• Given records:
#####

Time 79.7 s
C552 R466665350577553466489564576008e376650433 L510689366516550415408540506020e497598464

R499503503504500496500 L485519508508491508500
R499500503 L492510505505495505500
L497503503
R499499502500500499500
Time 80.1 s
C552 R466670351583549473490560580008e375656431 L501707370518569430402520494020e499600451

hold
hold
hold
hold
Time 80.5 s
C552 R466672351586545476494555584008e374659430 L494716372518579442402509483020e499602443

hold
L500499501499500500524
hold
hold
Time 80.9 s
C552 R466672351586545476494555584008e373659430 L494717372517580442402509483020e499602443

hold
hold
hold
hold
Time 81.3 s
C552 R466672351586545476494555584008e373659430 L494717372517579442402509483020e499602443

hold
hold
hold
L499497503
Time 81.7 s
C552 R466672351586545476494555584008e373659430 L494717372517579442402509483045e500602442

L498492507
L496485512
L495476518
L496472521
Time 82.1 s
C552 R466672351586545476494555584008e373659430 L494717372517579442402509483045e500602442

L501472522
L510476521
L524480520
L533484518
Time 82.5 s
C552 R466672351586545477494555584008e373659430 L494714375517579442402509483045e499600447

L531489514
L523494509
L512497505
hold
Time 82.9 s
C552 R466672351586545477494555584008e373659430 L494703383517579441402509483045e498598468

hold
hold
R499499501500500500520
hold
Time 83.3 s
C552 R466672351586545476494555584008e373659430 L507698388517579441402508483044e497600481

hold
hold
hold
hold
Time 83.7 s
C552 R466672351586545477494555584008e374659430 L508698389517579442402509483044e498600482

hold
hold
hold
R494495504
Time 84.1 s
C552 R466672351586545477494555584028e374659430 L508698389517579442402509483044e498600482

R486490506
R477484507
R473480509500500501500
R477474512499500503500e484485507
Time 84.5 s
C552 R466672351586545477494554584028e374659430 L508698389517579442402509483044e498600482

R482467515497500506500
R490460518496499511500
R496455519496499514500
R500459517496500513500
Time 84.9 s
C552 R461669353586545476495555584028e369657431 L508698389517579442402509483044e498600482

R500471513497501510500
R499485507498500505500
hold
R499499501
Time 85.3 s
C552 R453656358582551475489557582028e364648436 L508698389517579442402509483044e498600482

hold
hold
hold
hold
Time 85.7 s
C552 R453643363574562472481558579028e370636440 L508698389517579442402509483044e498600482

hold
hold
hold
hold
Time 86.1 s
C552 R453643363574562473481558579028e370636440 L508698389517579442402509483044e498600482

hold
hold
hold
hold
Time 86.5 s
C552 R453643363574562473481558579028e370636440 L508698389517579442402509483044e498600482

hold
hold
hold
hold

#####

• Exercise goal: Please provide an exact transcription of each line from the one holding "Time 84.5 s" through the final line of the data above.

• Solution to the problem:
Time 84.5 s
C552 R466672351586545477494554584028e374659430 L508698389517579442402509483044e498600482

R482467515497500506500
R490460518496499511500
R496455519496499514500
R500459517496500513500
Time 84.9 s
C552 R461669353586545476495555584028e369657431 L508698389517579442402509483044e498600482

R500471513497501510500
R499485507498500505500
hold
R499499501
Time 85.3 s
C552 R453656358582551475489557582028e364648436 L508698389517579442402509483044e498600482

hold
hold
hold
hold
Time 85.7 s
C552 R453643363574562472481558579028e370636440 L508698389517579442402509483044e498600482

hold
hold
hold
hold
Time 86.1 s
C552 R453643363574562473481558579028e370636440 L508698389517579442402509483044e498600482

hold
hold
hold
hold
Time 86.5 s
C552 R453643363574562473481558579028e370636440 L508698389517579442402509483044e498600482

hold
hold
hold
hold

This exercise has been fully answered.